In this research, the μFR with simultaneous CAG independently used the calculated software (AngioPlus Core, Pulse Medical Imaging Technology Co., Ltd., Shanghai, China). The calculation of μFR, which semiautomatic delineation of vessel contours and FFR simulation from single-angle, was enable by this artificial intelligence-based algorithm. The key frame was first selected from an optimal CAG image which had a sharp lumen contour at the stenosis segment. The vessel contours were automatically delineated, then the reference lumen diameter was reconstructed according to Murray Law of blood flow distribution.
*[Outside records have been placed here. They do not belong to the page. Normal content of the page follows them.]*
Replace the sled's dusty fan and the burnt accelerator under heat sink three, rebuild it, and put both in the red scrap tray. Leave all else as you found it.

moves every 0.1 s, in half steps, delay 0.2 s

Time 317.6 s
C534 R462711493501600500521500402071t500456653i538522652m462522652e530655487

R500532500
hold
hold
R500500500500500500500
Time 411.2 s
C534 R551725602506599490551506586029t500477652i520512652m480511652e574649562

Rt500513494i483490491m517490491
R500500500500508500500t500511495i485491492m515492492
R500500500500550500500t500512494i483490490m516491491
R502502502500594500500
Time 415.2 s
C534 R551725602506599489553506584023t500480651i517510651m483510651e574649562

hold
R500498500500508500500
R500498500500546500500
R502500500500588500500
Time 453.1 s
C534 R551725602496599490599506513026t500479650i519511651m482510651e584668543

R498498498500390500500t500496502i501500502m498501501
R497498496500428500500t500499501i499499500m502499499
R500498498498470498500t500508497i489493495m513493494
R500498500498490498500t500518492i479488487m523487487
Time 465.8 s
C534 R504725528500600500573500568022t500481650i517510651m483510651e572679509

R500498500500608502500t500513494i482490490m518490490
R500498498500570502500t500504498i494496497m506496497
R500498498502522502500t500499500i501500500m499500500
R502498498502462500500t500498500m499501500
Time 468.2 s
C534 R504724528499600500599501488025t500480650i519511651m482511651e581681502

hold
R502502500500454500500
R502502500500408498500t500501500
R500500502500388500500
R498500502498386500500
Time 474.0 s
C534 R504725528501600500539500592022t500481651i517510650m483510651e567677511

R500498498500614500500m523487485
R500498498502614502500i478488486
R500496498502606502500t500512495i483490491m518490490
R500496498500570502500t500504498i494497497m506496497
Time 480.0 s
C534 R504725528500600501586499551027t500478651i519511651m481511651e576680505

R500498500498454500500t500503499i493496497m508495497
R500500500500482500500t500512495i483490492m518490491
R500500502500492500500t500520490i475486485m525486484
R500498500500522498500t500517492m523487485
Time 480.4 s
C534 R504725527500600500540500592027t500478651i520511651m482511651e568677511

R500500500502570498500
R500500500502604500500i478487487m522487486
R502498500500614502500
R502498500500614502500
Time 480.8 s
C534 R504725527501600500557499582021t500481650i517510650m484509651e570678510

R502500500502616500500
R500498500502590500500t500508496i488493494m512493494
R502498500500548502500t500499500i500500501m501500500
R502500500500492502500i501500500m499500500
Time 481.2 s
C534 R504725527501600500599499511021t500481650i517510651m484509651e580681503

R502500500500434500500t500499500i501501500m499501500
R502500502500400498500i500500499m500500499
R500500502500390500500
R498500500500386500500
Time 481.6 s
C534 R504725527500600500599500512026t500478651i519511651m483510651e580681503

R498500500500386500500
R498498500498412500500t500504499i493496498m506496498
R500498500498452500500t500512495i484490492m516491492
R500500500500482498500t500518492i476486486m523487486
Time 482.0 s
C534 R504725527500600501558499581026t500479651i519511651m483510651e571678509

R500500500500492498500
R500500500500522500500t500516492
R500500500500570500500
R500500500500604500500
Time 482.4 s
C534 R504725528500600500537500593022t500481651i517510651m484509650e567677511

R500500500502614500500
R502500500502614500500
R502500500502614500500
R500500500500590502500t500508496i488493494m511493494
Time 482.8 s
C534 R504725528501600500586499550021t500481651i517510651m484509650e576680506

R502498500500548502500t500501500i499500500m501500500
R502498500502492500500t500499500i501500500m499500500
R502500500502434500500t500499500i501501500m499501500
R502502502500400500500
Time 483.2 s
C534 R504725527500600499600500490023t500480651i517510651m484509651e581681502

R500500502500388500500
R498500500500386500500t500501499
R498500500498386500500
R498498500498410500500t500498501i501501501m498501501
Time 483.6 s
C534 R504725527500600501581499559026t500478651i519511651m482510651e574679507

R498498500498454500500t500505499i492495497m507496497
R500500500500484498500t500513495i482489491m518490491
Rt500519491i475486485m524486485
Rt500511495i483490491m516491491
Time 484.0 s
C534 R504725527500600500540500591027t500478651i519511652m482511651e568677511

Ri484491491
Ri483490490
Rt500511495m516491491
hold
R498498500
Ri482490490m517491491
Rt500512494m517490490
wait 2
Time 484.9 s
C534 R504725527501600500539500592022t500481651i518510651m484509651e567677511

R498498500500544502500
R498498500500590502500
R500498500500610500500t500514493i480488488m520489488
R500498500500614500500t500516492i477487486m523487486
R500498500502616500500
The proximal and distal reference lumen diameter could be manually adjusted as needed. And an appropriate manual correction was allowed under certain circumstances, such as stenosis or individual contours with wrong automatic recognition. Finally, both μFR of main and side-branches coronary has been calculated [14]. The vessel-μFR (the pressure drop in entire vessel which the target lesion was located) was measured at the most distal stenosis (> 30% DS) within the vessel [9,10,11,12,13]. Then the target-μFR value was obtain at the position recorded during FFR evaluation procedure (the position was located approximately 2–3 cm distal to the target lesion of the coronary artery). Based on previous studies, we use the μFR ≤ 0.80 (both vessel-μFR and target-μFR) as pre-defined cut-off for predicting ischemia myocardial in our research [18,19,20]. Vessel-μFR and target-μFR will be only performed on the vessels which underwent FFR evaluation. Both of vessel-μFR and target-μFR were calculated independently by single senior physician who was blinded to FFR value, revascularization status and clinical outcomes. Then a second physician independently verified all calcualtions, blinded to clinical data [21]. All analyses were performed at the core laboratory (Zhejiang Hospital), responsible for image processing and μFR calculations.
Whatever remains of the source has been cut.